45th Mayor of Oakville
- Incumbent
- Assumed office November 13, 2006
- Preceded by: Ann Mulvale

Personal details
- Born: Robert Burton
- Party: Independent
- Spouse: Wendy Burton
- Education: University of New Mexico; Columbia University (MS);
- Website: www.robburton.ca

= Rob Burton =

Canadian politician and businessman

Rob Burton (born c. 1946) is a Canadian businessman, journalist and politician. He currently serves as the 45th mayor of Oakville. He was elected in the municipal election of 2006, having failed to unseat Ann Mulvale in 2003. He was re-elected to office in the 2010, 2014 and 2018 municipal elections.

==Early career and education==
Burton graduated from the University of New Mexico with a degree in history and economics before receiving a Master's of Science in Journalism from Columbia University.

After receiving his master's degree in 1971, he became a journalist for the Watertown Daily Times in New York State. He was recruited shortly after by CBC to help establish their new consumer rights programme Marketplace.
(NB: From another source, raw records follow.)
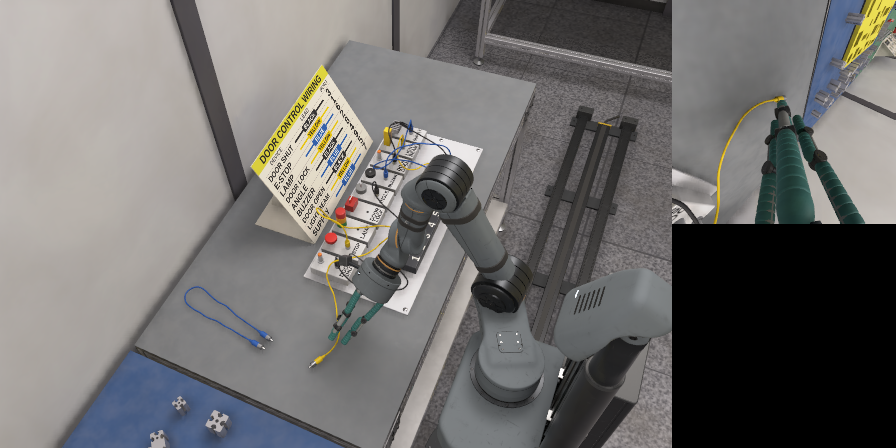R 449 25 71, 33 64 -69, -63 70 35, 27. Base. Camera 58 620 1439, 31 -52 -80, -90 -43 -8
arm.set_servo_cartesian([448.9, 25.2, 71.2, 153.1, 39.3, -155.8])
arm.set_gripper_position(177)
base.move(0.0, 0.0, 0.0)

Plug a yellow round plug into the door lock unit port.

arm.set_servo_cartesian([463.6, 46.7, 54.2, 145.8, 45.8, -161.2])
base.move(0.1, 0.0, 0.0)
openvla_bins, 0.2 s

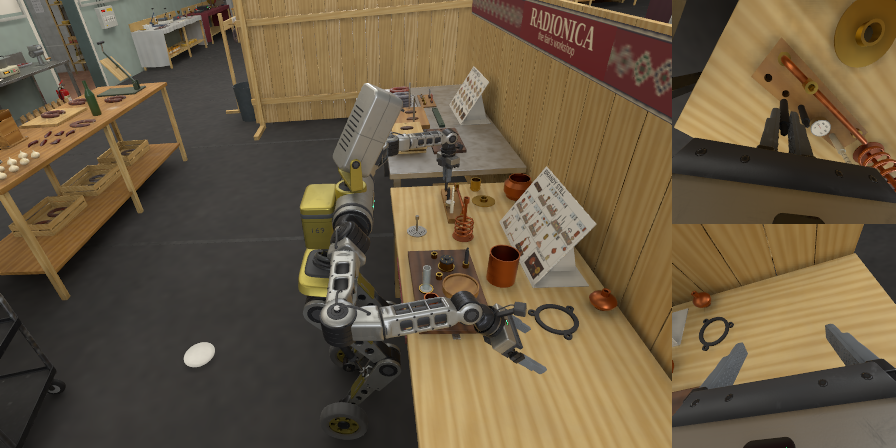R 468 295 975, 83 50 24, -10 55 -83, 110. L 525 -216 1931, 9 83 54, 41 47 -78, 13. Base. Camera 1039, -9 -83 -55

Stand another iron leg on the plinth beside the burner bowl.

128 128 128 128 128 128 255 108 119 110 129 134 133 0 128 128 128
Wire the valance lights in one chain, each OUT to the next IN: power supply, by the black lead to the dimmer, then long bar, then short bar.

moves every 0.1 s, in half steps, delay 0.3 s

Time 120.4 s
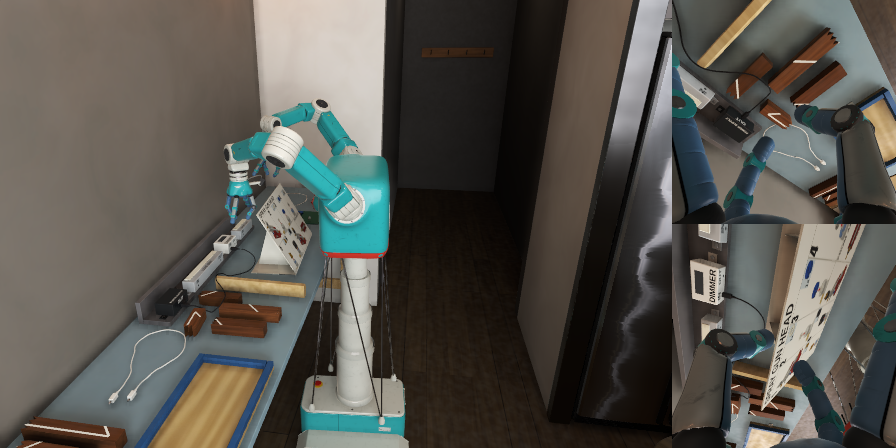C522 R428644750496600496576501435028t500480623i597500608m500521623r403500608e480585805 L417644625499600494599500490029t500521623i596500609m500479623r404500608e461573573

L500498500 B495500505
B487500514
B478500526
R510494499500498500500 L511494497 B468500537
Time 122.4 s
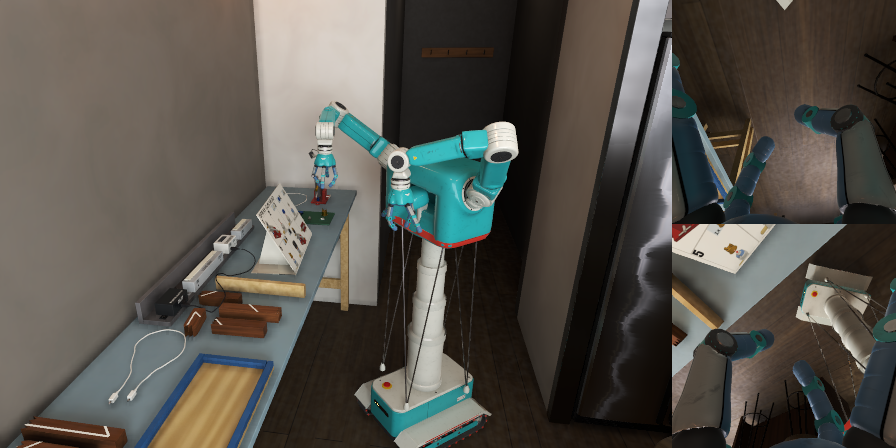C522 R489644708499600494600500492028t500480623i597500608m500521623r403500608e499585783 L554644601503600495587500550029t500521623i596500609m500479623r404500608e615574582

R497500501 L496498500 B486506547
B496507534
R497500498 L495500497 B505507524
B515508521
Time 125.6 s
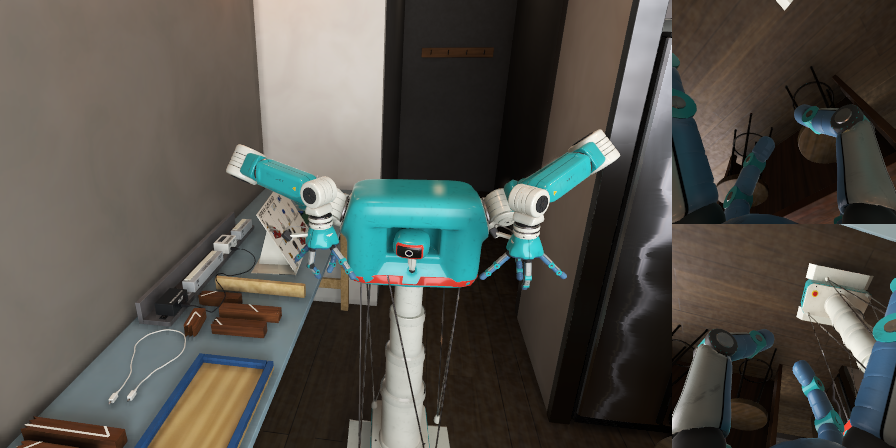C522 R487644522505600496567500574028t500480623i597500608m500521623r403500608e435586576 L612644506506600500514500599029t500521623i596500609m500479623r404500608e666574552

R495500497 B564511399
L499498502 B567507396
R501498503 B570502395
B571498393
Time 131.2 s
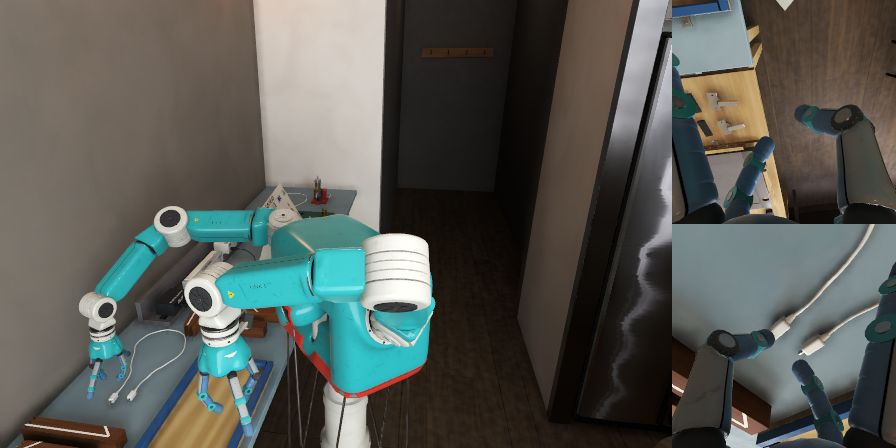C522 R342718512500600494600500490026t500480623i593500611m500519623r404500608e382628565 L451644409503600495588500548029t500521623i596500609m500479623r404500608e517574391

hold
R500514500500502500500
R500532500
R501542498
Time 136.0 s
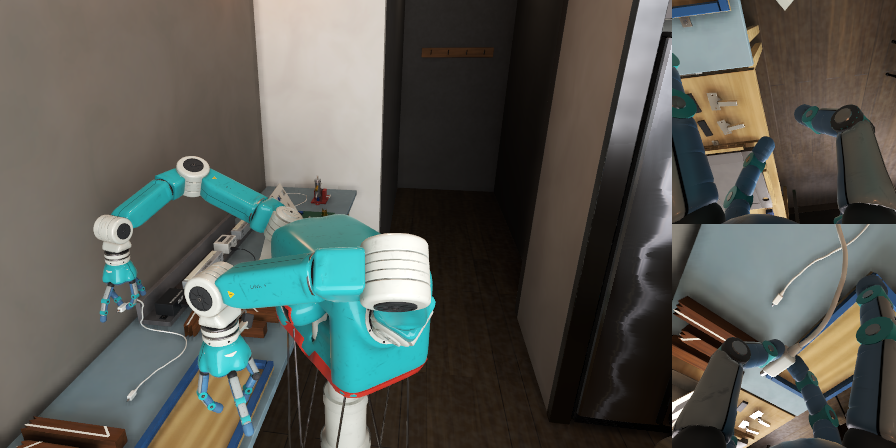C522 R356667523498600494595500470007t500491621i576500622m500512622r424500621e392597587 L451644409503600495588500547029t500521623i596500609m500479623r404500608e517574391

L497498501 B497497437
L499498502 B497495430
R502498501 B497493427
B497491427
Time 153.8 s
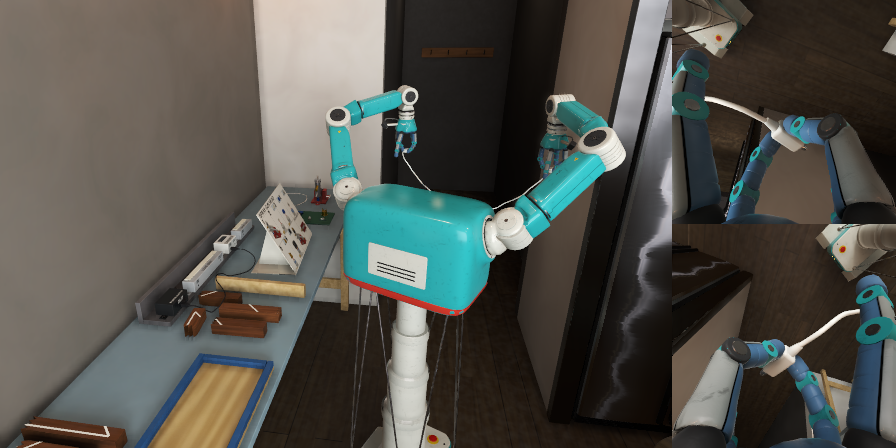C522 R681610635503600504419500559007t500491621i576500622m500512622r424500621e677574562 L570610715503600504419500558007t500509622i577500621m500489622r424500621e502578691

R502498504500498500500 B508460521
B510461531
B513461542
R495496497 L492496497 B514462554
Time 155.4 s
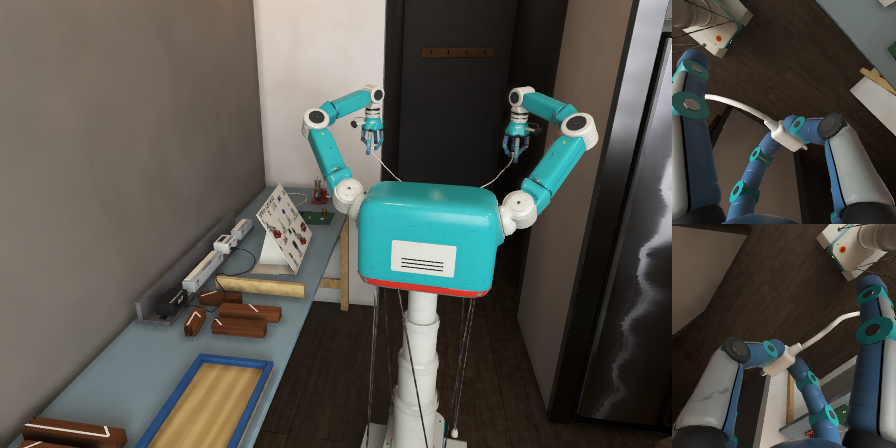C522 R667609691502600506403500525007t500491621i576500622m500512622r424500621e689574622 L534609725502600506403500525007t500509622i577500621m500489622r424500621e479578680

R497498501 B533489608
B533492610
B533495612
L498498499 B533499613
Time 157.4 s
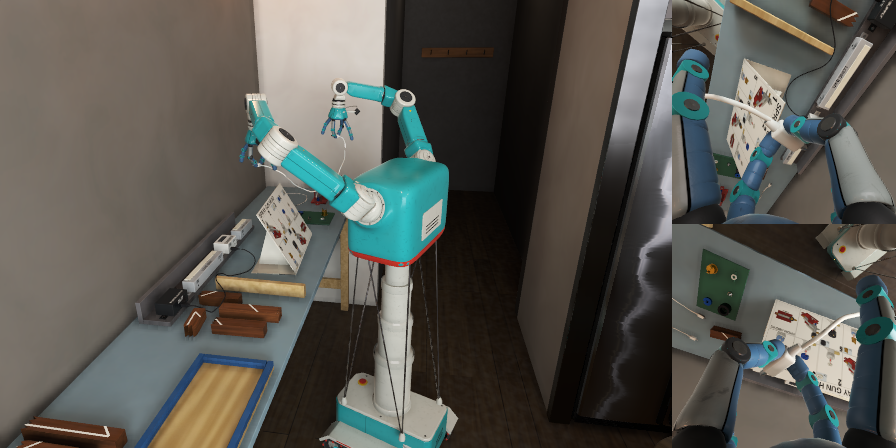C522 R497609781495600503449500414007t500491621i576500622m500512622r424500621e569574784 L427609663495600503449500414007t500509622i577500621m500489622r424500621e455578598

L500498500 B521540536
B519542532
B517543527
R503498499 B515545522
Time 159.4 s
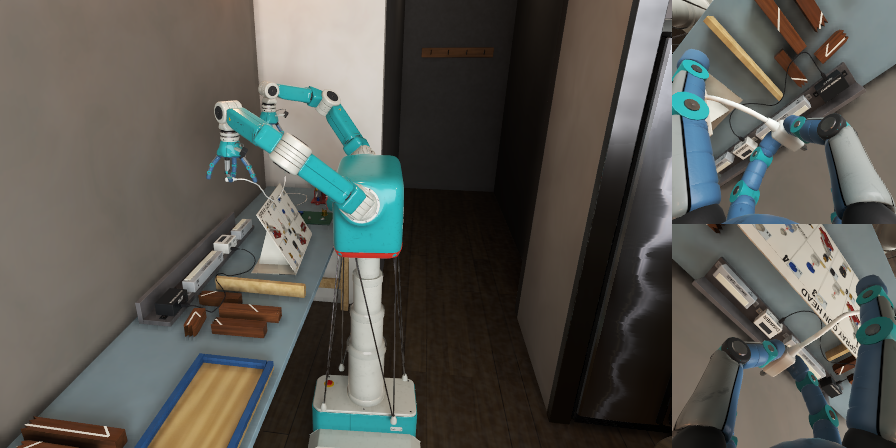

He worked as a journalist and television producer until 1988, when he led the creation of the youth-focused television station YTV. After founding the station, he went on to work as the general manager and vice-president of programming and production.

==Political career==

=== Electoral history ===
Burton first ran for mayor in 2003. Up against five-term incumbent Ann Mulvale, Burton ultimately lost his first bid for mayor by a total of 28 votes. Burton ran again in 2006, managing to unseat Mulvale by a nearly 2000-vote margin. Mulvale challenged Burton for the mayorship once again in 2010, but was soundly defeated by over 4000 votes. In the 2014 election, Burton won with about two-thirds of the vote. He was strongly endorsed by the Toronto Star editorial board. He was re-elected with a plurality in 2018. Rob Burton won re-election in 2022 by a narrow margin.

=== Mayorship ===
In his time as mayor, Burton has been an outspoken advocate for growth control, environmental protection and greenspace. He is a vocal supporter of Ontario's Greenbelt, founding the "Municipal Leaders for the Greenbelt" alongside Ajax Mayor Steve Parrish and Toronto Councillor Glenn de Baeremaker, which he still chairs today. He is a vocal critic of Ontario's development industry, describing large developers as a 'cartel' in 2017, after suggestions that developers wanted to ease planning restrictions and greenspace protections to improve housing affordability.

In 2015, Burton apologized for a series of tweets comparing Stephen Harper's use of veterans in the Canadian Corps of Commissionaires to Mussolini's Blackshirts and Hitler's Brownshirts.

Burton is the founder and chair of the Ontario Auto Mayors, a group of municipal leaders in communities with a large automotive manufacturing presence, advocating for more coordinated support of Ontario's automotive sector among all three levels of government. He has also served as the Chair of the Halton Police Services Board since 2014.